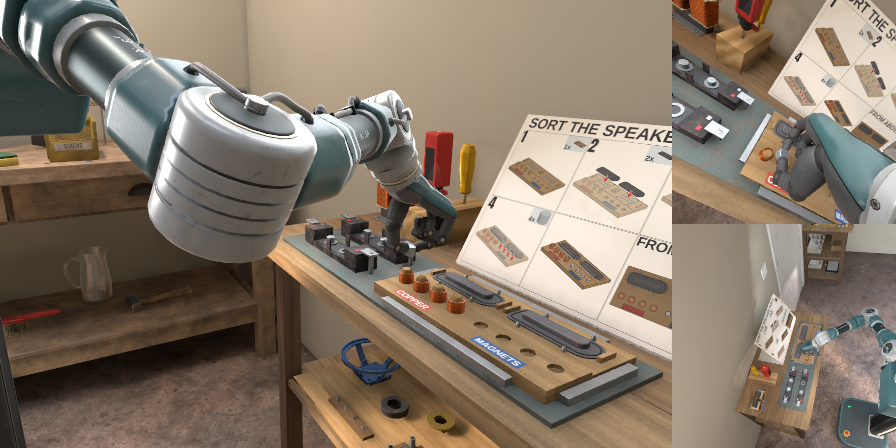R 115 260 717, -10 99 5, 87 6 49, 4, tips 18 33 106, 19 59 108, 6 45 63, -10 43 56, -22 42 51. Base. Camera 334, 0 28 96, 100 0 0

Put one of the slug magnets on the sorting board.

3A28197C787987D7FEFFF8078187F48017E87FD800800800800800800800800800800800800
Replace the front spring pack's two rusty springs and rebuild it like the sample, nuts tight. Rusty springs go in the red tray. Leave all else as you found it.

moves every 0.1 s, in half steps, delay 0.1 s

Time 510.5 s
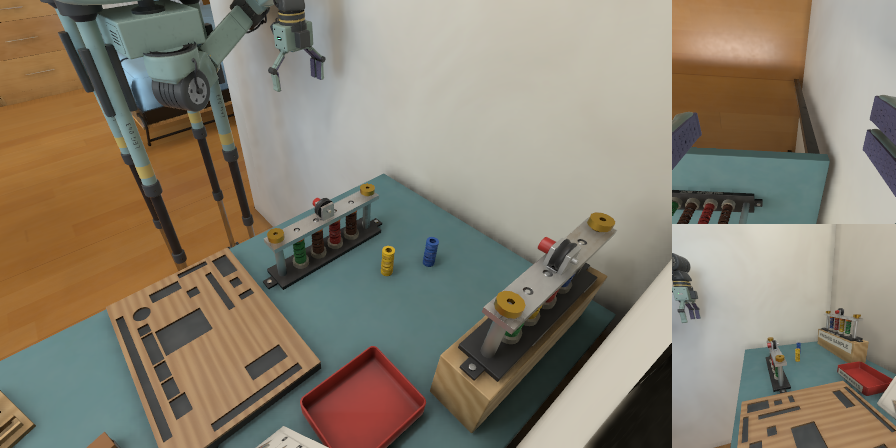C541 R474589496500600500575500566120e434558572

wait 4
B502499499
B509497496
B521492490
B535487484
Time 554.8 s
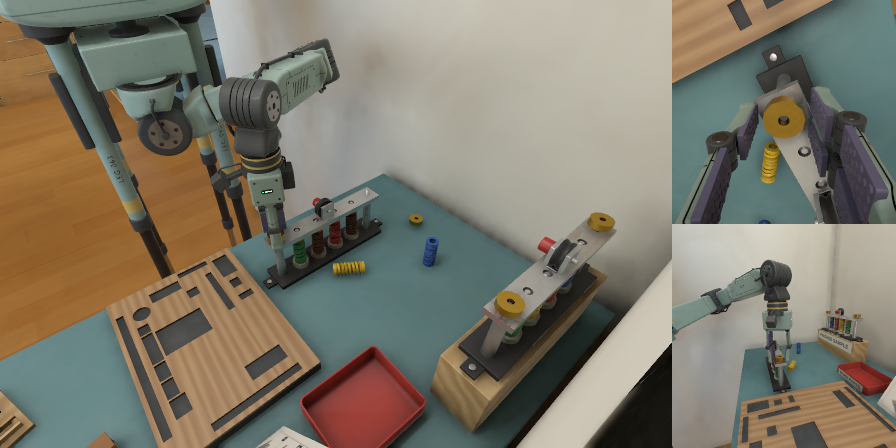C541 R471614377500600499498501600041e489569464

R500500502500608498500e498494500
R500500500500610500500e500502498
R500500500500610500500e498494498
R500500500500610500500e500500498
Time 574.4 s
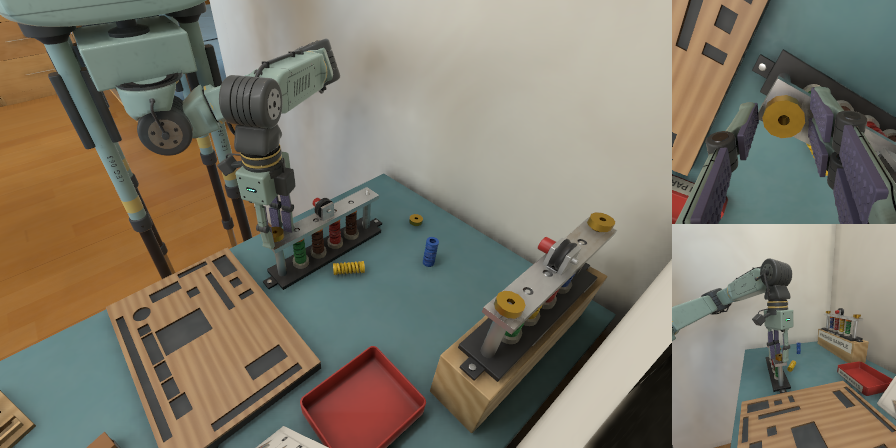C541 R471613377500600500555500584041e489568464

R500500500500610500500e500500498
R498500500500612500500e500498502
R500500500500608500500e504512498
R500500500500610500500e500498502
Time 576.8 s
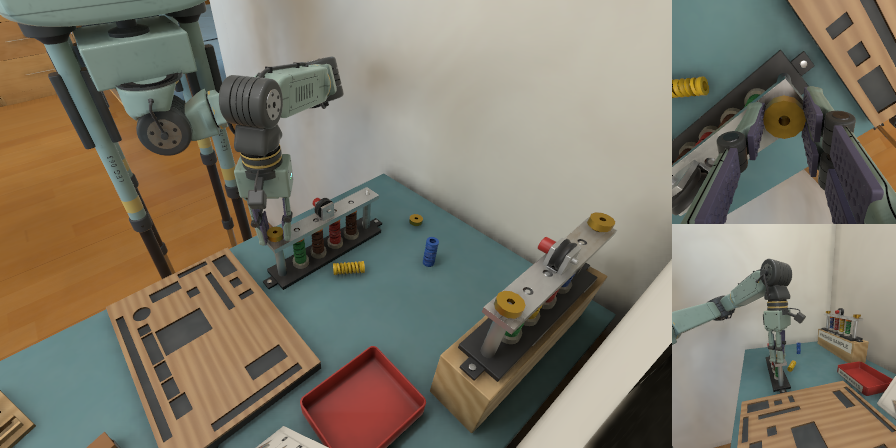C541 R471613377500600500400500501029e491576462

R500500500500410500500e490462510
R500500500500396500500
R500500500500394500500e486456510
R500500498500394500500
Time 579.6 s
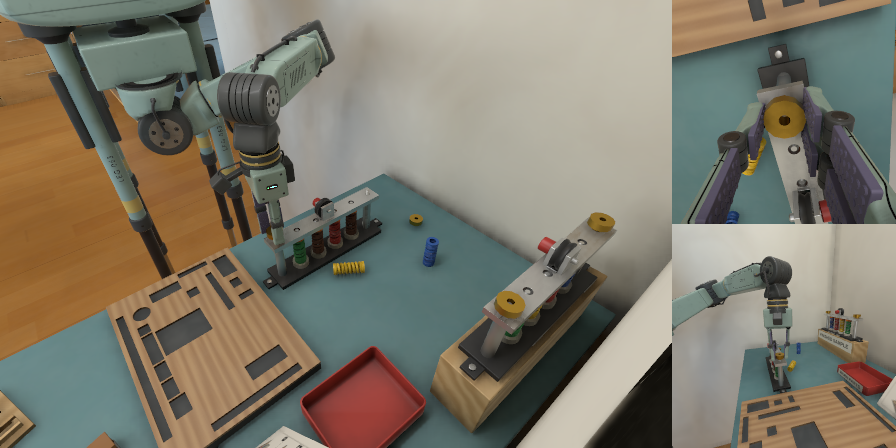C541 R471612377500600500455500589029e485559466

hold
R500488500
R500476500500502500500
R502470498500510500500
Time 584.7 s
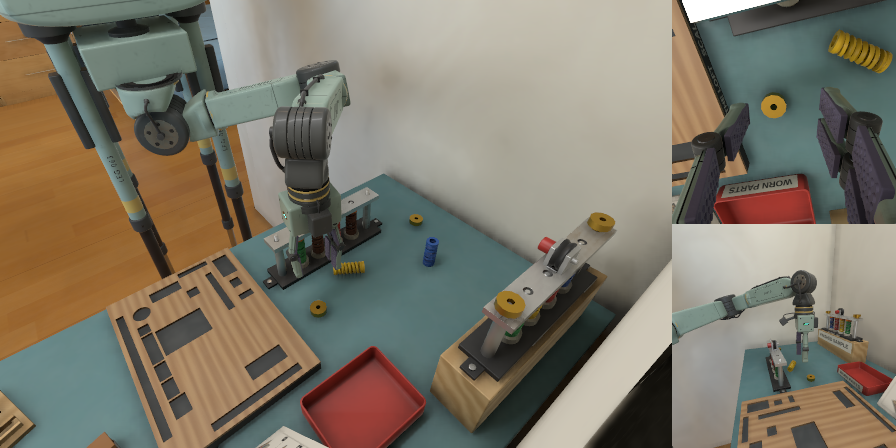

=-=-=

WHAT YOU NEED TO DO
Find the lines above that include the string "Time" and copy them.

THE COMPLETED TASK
Time 510.5 s
Time 554.8 s
Time 574.4 s
Time 576.8 s
Time 579.6 s
Time 584.7 s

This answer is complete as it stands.